A great marketing campaign can do wonders for a movie. The Blair Witch Project comes to mind: everyone thought that footage was real. So does Cloverfield and its shaky cam monster hints. Smile is the latest one, scaring the sh*t out of MLB audiences over the past few weeks with their creepy, creepy premise. Is all this great promotion worthy of the movie it’s scaring people to the theaters for?
Kinda. Dr. Rose Cotter (Sosie Bacon) is a therapist specializing in helping people deal with past traumas and manic episodes. One day, she gets a patient named Laura Weaver (Caitlin Stasey), who tells Rose she’s being followed by an entity that’s always smiling at her. Before Rose can “help” the girl, Laura commits suicide right in front of her, traumatizing poor rose. Her boss (Kal Penn) asks her to take some time off, but Rose struggles to shake this horrible moment from her life. More importantly, every few hours/days, people start coming up to her, smiling and staring just like Laura described…

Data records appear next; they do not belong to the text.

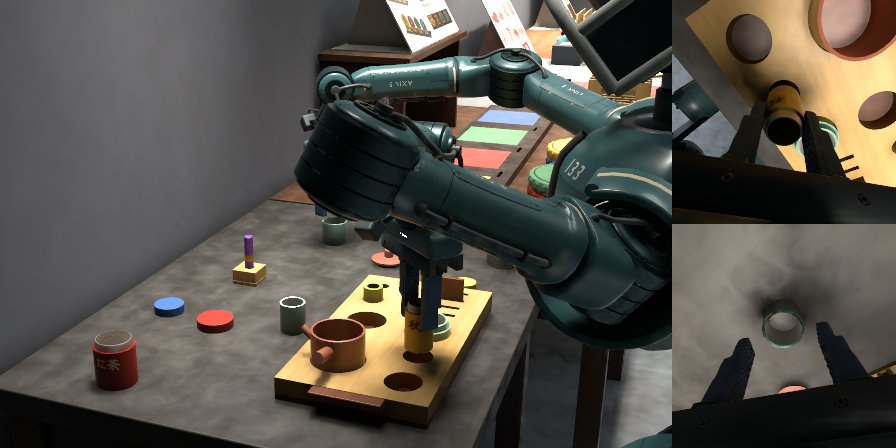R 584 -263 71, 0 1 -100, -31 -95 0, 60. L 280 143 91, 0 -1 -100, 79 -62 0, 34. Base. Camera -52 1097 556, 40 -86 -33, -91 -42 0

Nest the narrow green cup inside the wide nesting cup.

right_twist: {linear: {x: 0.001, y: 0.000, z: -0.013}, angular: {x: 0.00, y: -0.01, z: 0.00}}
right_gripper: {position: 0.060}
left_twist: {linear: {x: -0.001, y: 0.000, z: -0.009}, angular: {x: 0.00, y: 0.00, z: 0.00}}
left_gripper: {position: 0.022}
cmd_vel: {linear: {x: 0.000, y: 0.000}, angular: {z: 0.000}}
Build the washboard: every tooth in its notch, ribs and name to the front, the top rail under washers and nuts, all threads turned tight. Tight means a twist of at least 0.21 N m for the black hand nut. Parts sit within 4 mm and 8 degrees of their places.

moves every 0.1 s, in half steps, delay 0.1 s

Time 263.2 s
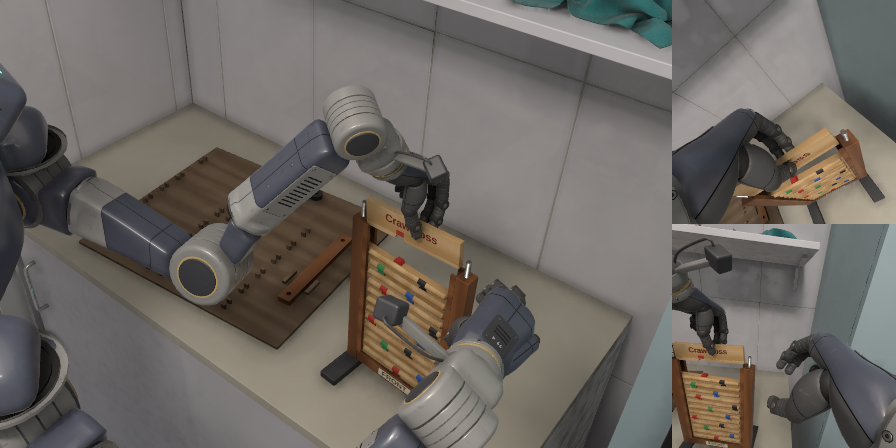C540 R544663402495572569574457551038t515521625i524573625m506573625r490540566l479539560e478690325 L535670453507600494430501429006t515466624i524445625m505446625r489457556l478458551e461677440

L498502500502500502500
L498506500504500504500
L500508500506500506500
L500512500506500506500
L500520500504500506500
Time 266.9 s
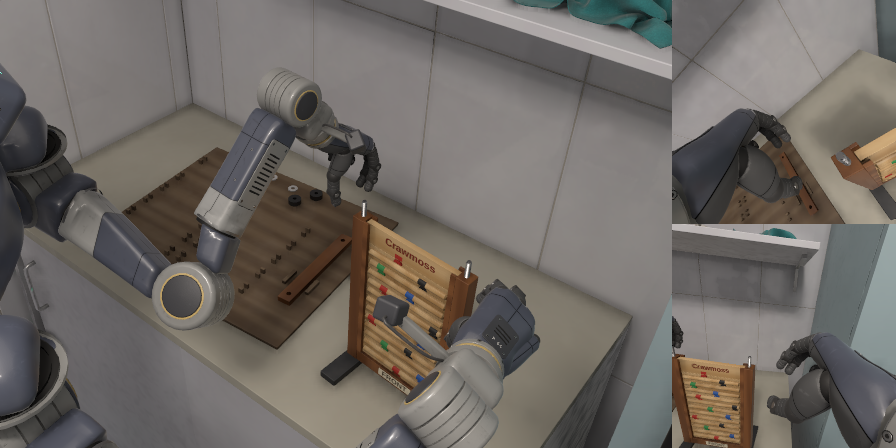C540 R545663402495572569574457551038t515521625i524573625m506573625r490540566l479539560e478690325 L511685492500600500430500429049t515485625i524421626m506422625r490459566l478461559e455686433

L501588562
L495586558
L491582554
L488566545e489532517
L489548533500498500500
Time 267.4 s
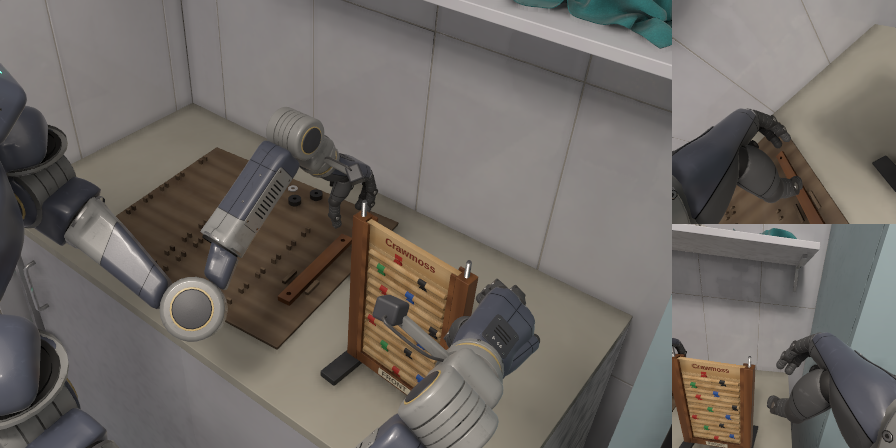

Smile is built for unsettling jump scares, which happen early and often. Director Parker Finn uses the slow pan around the room as Rose gathers her surrounding to sneak in creepy smiling people which set the heart aflutter. Or Rose will turn all the way around and there will be a smiling person right behind her, with shocking musical accompaniment, to jump people out of their chairs. I wish the movie built their scares a little more. The best horror moments in Smile are ones where Rose becomes more deeply unsettled, usually by a person just blankly smiling either at her or in her direction without saying anything, which sets Rose and the audience on edge and builds slowly and menacingly. But those scares aren’t used as often, and the choices Parker Finn makes will make the audience feel more like they’re being screwed with than being entertainingly tortured by some great horror movie scenes.
And that might be because Smile is going for something bigger. The movie makes it clear right from the get go that Rose ended up as a therapist because of a horrible moment from her past. Traumas that early in life bury deep within a person. So deep in fact, that it’s possible to never recover from them, and can take years of therapy to get over. And, more depressingly, anything can trigger that trauma buried deep within out of rising back to the surface so you have to deal with it…again. Watching Smile’s faces just open Rose’s soul back up to her horrible past is heartbreaking and all too real. Plus, the heartbreak grows as Rose tries to cope with this new…condition she’s facing. People around her cannot possibly understand what she’s gone through like her fiance Trevor (Jessie T. Usher). Because he doesn’t understand, Trevor gets horribly uncomfortable and worse, skeptical of what Rose is experiencing because to him she sounds insane. And his attempts to help are really more ways for HIM to pass helping her onto someone else like Rose’s old therapist Madeline (Robin Weigert). When trauma rears its ugly head, it wholly encompasses Rose, dropping everything just to try to wrangle it in which scares away people she thought loved her, isolating her, and making the monster grow in power, manipulating her sometimes just for the hell of it. The third act makes Smile lose its allegory for a big finale, but the ground work is solid enough that I wish the movie took one more pass at the script, which could have made their movie truly something special.
Smile, though you’re heart is breaking. That was the only choice anyone had for a long time. And when that’s your only choice, that trauma monster you’ve tried to keep buried just eats and eats at you until you can’t take it anymore. Or…maybe we just need to update the old Nat King Cole lyrics? Personally I prefer the DMX version.